— Я знаю, что может нам помочь, — сказал Джулиус, поворачиваясь к Тони. — Вы с Пэм сегодня избегаете друг друга, ничего друг другу не говорите — наверное, бережете объяснения на потом. Я знаю, это неприятно, но, может быть, попытаетесь начать прямо сейчас? Попробуйте обратиться друг к другу.
Тони глубоко вздохнул и повернулся к Пэм:
— Это чертовщина какая-то. Что за детские игры. Никак не пойму. Неужели так трудно было позвонить мне, переговорить со мной, поставить меня в известность?
— Прости, но ведь мы оба знали, что это рано или поздно должно произойти. Мы же говорили об этом.
— И все? Это все, что ты хочешь мне сказать? А как насчет сегодняшнего вечера? Мы еще вместе или как?
— Мне будет неудобно встречаться с тобой, Тони. По правилам, мы обязаны обсуждать свои отношения в группе, а я не хочу нарушать свои обязательства. Мы не можем продолжать — может быть, как-нибудь потом, после закрытия группы…
— Ты ловко разделываешься со своими обязательствами, — с неожиданным раздражением произнес Филип. — Нужно — соблюдаешь, не нужно — забываешь. Когда же я говорю про свои обязательства, ты готова вцепиться мне в горло. Но ведь ты сама нарушаешь правила, ведешь двойную игру, играешь с Тони, как с мальчишкой.
— Кто ты такой, чтобы рассуждать про обязательства? — вскинулась Пэм. — Может, вспомним про обязательства между учеником и учителем?
Филип взглянул на часы, поднялся и объявил:
—
Шесть часов. Свои обязательства я на сегодня выполнил. — И вышел из комнаты, бормоча: — С меня дерьма хватит.Это был первый случай, когда кто-то, кроме Джулиуса, объявлял собрание закрытым.
Глава 37
Всякий влюбленный, достигнув, наконец, желанного блаженства, испытывает какое-то странное разочарование и поражается тем, что осуществление его заветной и страстной мечты совсем не дало ему большей радости, чем дало бы всякое другое удовлетворение полового инстинкта
Но и выйдя на улицу, Филип не выкинул «дерьмо» из головы. В крайнем раздражении он брел по Филлмор-стрит. Куда девались его бесценные спасительные средства? Все, что так долго было оплотом невозмутимого спокойствия, внезапно пришло в движение: его самообладание, его выдержка, его космическое видение мира. Отчаянно пытаясь вернуть спокойствие, он убеждал себя: не борись, не сопротивляйся, освободи сознание, не делай ничего, просто следи за потоком мыслей, пусть он проплывет сквозь твое сознание и уйдет прочь.

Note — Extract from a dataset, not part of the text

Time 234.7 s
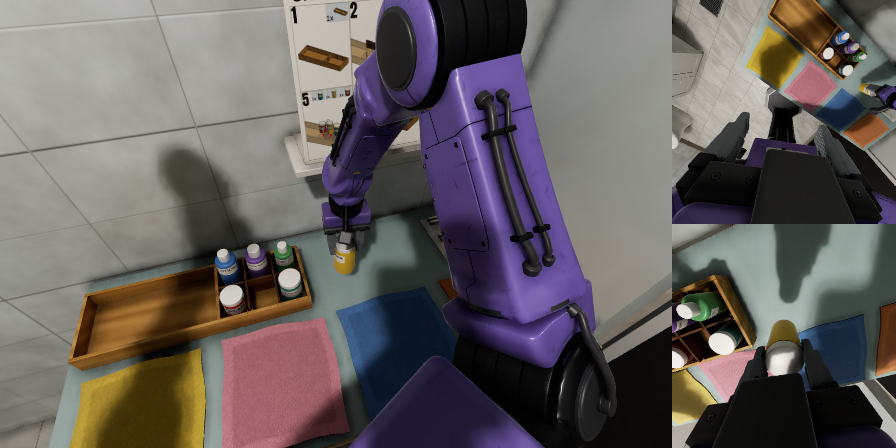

Но поток мыслей, входя в сознание, ни за что не желал выходить наружу. Напротив, мысли деловито располагались в его голове, распаковывали чемоданы, развешивали белье и вообще вели себя так, будто пришли поселиться навечно. Неожиданно он ясно увидел перед собой лицо Пэм. Вглядевшись в него, он, к своему удивлению, заметил, что лицо меняется на глазах, будто сбрасывая с себя год за годом: оно становилось все моложе и моложе, и вскоре перед ним уже была та самая Пэм, которую он знал много лет назад. Как странно узнавать молодое в старом. Обычно его сознание работало в обратном направлении: он привык различать будущее в настоящем, угадывать лысину под буйной шевелюрой молодости.
Как сияет ее лицо. Какое оно удивительно чистое. Из бесконечного множества женщин, чьими телами он обладал и чьи лица давно стерлись из памяти, слившись в общую серую массу, как могло оказаться, что лицо Пэм сохранилось до мельчайших подробностей?
Затем новые фрагменты воспоминаний сами собой вплыли в сознание: ее красота, ее сумасшедшее возбуждение, когда он связал ей руки, ее каскад оргазмов. Его собственные ощущения сохранились только смутной памятью тела — немой животный ритм, — и потом восторг наслаждения. Он вспомнил, что после этого непривычно долго держал ее в объятиях. Вот почему он увидел в ней опасность и решил никогда больше с ней не встречаться: она была угрозой его независимости. А он хотел одного — вырваться, снять напряжение; это был единственный путь к блаженному покою и одиночеству. Он никогда не искал чувственных наслаждений, он хотел свободы, хотел скинуть с себя бремя желания, чтобы подняться как можно быстрее к безбрежной, заоблачной выси истинной мудрости. Только освободившись от напряжения, он мог размышлять о высоком вместе со своими учителями, великими мыслителями, чьи книги он читал как личные письма, адресованные ему одному.